鎖骨骨折は、比較的良く遭遇する疾患です。
鎖骨骨折は、鎖骨の中央で骨折するタイプや、肩関節に近いところで骨折する遠位端骨折、
また胸の前で起こる近位端部での骨折の3つのタイプがあります。
このページでは、
比較的稀な鎖骨近位端骨折について、
どのように受傷し、
治療を行えばよいのかについてご説明したいと思います。
鎖骨近位端骨折はどのようにして起こるの?
鎖骨近位端骨折の大多数は、肩から落下したり、肩を強打することでおこります。
肩関節外側に加わった外力が鎖骨遠位部を後方に押す力となり、
これがてこの作用になって、
胸鎖関節前方に向かう介達外力となり、
近位端部に骨折が生じると考えられています。
それについて示したものが、下の図です。
鎖骨近位部は肋鎖靭帯や、胸鎖靭帯などで強固に固定されています。
ですので、
骨が靭帯の強度より劣る50~70歳代に鎖骨近位部(靭帯付着部)で骨折が起こると考えられています。

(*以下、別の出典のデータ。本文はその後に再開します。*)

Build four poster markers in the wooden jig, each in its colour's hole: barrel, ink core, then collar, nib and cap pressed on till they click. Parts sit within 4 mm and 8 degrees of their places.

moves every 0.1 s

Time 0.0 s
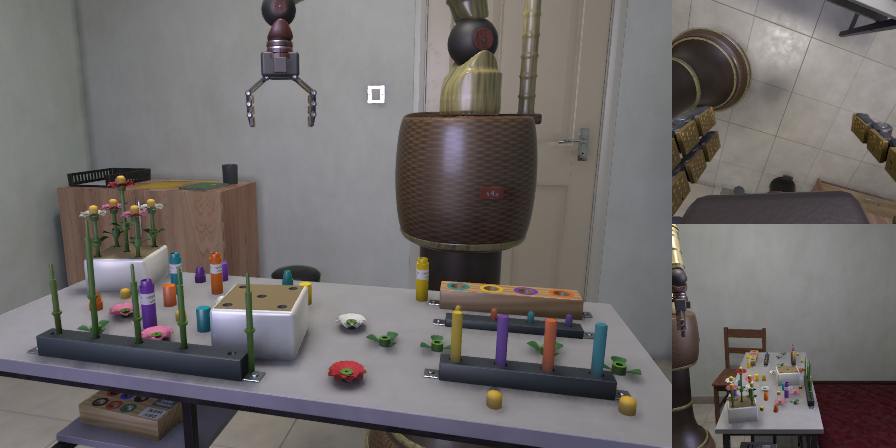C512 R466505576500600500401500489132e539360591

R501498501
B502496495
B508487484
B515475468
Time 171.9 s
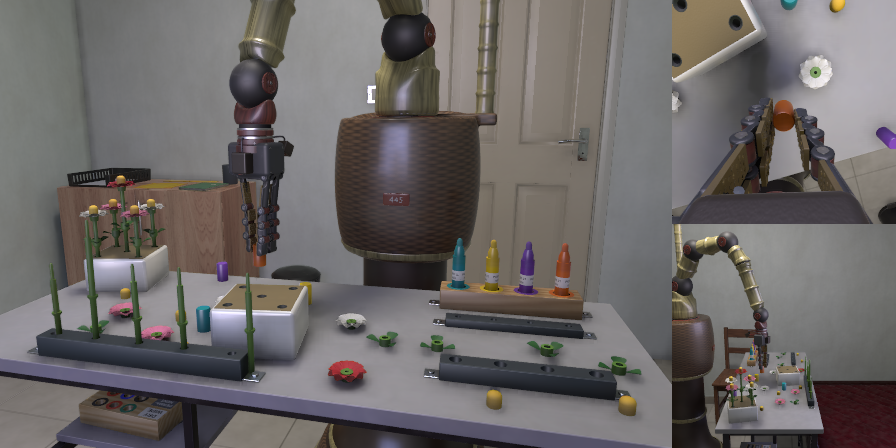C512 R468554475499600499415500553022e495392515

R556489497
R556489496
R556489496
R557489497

それに対し、靭帯より骨の強度が強いとされる若年者は、胸鎖関節脱臼が起こると考えられています。
鎖骨近位端骨折の分類
鎖骨近位端骨折はいくつかのタイプに分類されています。
分類には色々なタイプがありますが、大きく分けて、
上の図で示したような安定型と、不安定型にわかれています。
転位の小さな安定型の骨折は、保存療法でほとんど骨癒合が得られます。
肋鎖靭帯の損傷を伴う骨折の場合、転位の程度に応じて、
手術療法が適応になる場合があります。
鎖骨近位端骨折の症状とレントゲン画像
鎖骨近位端骨折が生じると、以下の写真のように、胸鎖関節部の腫脹や、皮下出血が生じます。

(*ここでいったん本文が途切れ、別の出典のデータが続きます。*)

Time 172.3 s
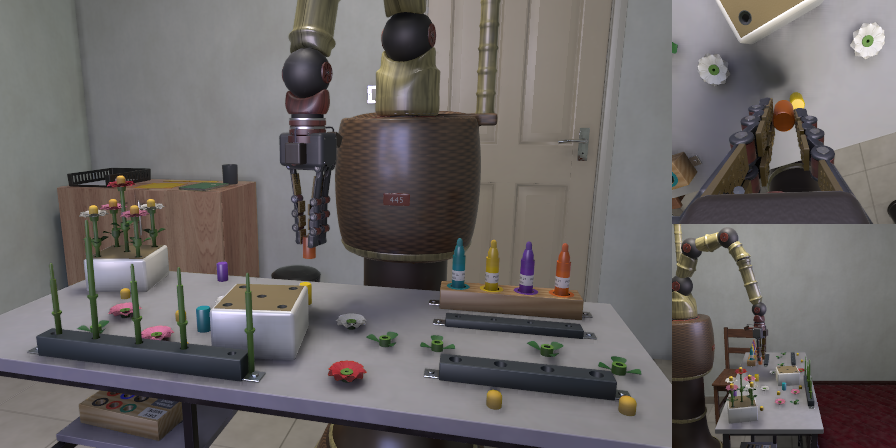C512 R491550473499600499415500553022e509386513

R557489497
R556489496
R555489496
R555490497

また、骨折部の転位がある場合には、骨折部で前方凸変形が認められます。
以下が、鎖骨近位端骨折のレントゲン画像です。
赤色矢印で示した部分が骨折部分です。
他の骨性要素や肺陰影と重なるため、わかりづらい場合もあります。
安定型の場合は、保存療法として、三角巾やクラビクルバンドによる固定を行います。
鎖骨近位端骨折のほとんどは転位が小さく、強固な靭帯に覆われているので、
ほとんどが手術をせずに、固定療法による治療が可能です。
以下で、実際の患者さんの症例をご覧いただきたいと思います。
〜症例1〜
72歳の男性です。
左肩の痛みを訴えて、来院されました。
転倒して、肩を強打したとのことです。
こちらの写真は初診時のものです。
赤色矢印で示した左胸鎖関節に、腫脹と圧痛があり、前胸部に皮下出血も確認できました。
肩関節を外転すると痛みが出るとのことでした。
こちらの写真は、初診時のレントゲン画像です。
赤色矢印の鎖骨近位端部に骨折が認められましたが、
肺陰影と重なり、わかりづらかったので、
詳しく状態を確認するためCT撮影を行いました。
こちらの写真は、胸鎖関節部を輪切りにし、上から見たCT画像です。
赤色矢印で示した鎖骨近位端部に骨折が確認できました。
CTによる3D画像でも、赤色矢印で示した鎖骨近位端部に骨折が確認できました。
クラビクルバンドによる保存療法を行いました。
〜症例2〜
61歳の男性です。
左肩の痛みを訴えて来院されました。
受診当日、2階のベランダで窓ふきをしていて、転落されたそうです。
こちらの写真は初診時のものです。
赤色矢印で示した部分に腫脹が見られました。
こちらの写真は初診時のものです。
赤色矢印で示した鎖骨近位端部に骨折線が確認できました。
こちらの写真は初診時のレントゲン画像を拡大したものです。
赤色矢印で示した部分に骨折がはっきりと確認できました。
治療は、クラビクルバンドによる保存療法を行いました。
こちらの写真は、受傷から約6週後のレントゲン画像です。
赤色矢印の骨折部分に仮骨が認められ、痛みも消失していたため、
クラビクルバンドを除去しました。
鎖骨骨折の中でも、近位端骨折は稀ですが、落下や転倒によって肩を強打し、
胸の前面が痛いといった場合には、
鎖骨近位端骨折が生じる場合があります。
肩を動かして、痛みがあったり、日常生活での支障がある場合には、
お近くの整形外科を受診されることをお勧めいたします。